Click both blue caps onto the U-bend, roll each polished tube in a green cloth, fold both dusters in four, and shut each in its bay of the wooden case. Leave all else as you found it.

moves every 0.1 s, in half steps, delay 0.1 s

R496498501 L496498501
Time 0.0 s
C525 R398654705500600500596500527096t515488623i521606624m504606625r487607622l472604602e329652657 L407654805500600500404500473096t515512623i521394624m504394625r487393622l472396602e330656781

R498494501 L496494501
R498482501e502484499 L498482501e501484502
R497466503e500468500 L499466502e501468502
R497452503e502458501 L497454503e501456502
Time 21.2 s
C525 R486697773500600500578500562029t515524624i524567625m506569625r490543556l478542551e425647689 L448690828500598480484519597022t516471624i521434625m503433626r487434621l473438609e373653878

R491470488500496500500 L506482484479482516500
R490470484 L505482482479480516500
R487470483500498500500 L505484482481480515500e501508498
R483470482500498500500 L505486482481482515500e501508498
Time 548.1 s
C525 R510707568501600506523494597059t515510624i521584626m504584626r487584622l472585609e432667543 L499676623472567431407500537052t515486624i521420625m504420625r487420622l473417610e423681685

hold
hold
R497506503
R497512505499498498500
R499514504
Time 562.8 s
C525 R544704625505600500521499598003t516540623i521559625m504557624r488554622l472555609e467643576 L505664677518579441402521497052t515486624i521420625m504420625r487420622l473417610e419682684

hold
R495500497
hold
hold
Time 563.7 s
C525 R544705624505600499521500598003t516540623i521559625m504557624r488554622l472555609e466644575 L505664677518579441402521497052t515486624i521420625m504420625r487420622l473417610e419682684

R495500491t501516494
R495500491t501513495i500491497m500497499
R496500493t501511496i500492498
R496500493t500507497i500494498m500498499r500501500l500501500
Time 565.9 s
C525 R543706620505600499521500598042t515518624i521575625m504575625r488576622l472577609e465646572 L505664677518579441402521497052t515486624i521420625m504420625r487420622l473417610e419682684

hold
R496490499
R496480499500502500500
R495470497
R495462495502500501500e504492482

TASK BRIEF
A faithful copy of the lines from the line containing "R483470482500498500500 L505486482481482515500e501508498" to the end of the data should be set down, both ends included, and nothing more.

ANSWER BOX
R483470482500498500500 L505486482481482515500e501508498
Time 548.1 s
C525 R510707568501600506523494597059t515510624i521584626m504584626r487584622l472585609e432667543 L499676623472567431407500537052t515486624i521420625m504420625r487420622l473417610e423681685

hold
hold
R497506503
R497512505499498498500
R499514504
Time 562.8 s
C525 R544704625505600500521499598003t516540623i521559625m504557624r488554622l472555609e467643576 L505664677518579441402521497052t515486624i521420625m504420625r487420622l473417610e419682684

hold
R495500497
hold
hold
Time 563.7 s
C525 R544705624505600499521500598003t516540623i521559625m504557624r488554622l472555609e466644575 L505664677518579441402521497052t515486624i521420625m504420625r487420622l473417610e419682684

R495500491t501516494
R495500491t501513495i500491497m500497499
R496500493t501511496i500492498
R496500493t500507497i500494498m500498499r500501500l500501500
Time 565.9 s
C525 R543706620505600499521500598042t515518624i521575625m504575625r488576622l472577609e465646572 L505664677518579441402521497052t515486624i521420625m504420625r487420622l473417610e419682684

hold
R496490499
R496480499500502500500
R495470497
R495462495502500501500e504492482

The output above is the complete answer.